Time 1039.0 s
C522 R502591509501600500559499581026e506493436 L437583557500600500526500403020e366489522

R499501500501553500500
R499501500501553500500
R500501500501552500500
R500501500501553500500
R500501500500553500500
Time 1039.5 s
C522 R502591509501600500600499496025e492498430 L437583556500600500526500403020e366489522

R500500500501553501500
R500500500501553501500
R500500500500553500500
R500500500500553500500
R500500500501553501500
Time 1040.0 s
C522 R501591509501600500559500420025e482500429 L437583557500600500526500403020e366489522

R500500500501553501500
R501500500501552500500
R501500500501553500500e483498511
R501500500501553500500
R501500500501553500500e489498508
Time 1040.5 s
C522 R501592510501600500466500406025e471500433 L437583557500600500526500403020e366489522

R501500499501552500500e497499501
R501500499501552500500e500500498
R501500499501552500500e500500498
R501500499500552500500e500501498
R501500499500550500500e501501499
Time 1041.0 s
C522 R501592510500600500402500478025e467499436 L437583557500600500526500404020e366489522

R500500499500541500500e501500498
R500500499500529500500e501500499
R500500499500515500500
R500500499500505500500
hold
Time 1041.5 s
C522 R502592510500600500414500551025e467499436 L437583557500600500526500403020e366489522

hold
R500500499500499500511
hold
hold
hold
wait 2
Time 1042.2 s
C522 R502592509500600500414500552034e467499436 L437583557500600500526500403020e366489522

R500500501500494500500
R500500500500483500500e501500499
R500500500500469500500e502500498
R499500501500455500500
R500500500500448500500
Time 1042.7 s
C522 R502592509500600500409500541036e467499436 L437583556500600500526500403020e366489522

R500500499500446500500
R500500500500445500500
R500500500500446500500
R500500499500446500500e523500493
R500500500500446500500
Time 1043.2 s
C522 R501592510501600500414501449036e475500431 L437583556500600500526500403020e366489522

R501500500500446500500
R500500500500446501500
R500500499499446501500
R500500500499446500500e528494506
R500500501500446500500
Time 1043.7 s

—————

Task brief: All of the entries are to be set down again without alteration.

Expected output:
Time 1039.0 s
C522 R502591509501600500559499581026e506493436 L437583557500600500526500403020e366489522

R499501500501553500500
R499501500501553500500
R500501500501552500500
R500501500501553500500
R500501500500553500500
Time 1039.5 s
C522 R502591509501600500600499496025e492498430 L437583556500600500526500403020e366489522

R500500500501553501500
R500500500501553501500
R500500500500553500500
R500500500500553500500
R500500500501553501500
Time 1040.0 s
C522 R501591509501600500559500420025e482500429 L437583557500600500526500403020e366489522

R500500500501553501500
R501500500501552500500
R501500500501553500500e483498511
R501500500501553500500
R501500500501553500500e489498508
Time 1040.5 s
C522 R501592510501600500466500406025e471500433 L437583557500600500526500403020e366489522

R501500499501552500500e497499501
R501500499501552500500e500500498
R501500499501552500500e500500498
R501500499500552500500e500501498
R501500499500550500500e501501499
Time 1041.0 s
C522 R501592510500600500402500478025e467499436 L437583557500600500526500404020e366489522

R500500499500541500500e501500498
R500500499500529500500e501500499
R500500499500515500500
R500500499500505500500
hold
Time 1041.5 s
C522 R502592510500600500414500551025e467499436 L437583557500600500526500403020e366489522

hold
R500500499500499500511
hold
hold
hold
wait 2
Time 1042.2 s
C522 R502592509500600500414500552034e467499436 L437583557500600500526500403020e366489522

R500500501500494500500
R500500500500483500500e501500499
R500500500500469500500e502500498
R499500501500455500500
R500500500500448500500
Time 1042.7 s
C522 R502592509500600500409500541036e467499436 L437583556500600500526500403020e366489522

R500500499500446500500
R500500500500445500500
R500500500500446500500
R500500499500446500500e523500493
R500500500500446500500
Time 1043.2 s
C522 R501592510501600500414501449036e475500431 L437583556500600500526500403020e366489522

R501500500500446500500
R500500500500446501500
R500500499499446501500
R500500500499446500500e528494506
R500500501500446500500
Time 1043.7 s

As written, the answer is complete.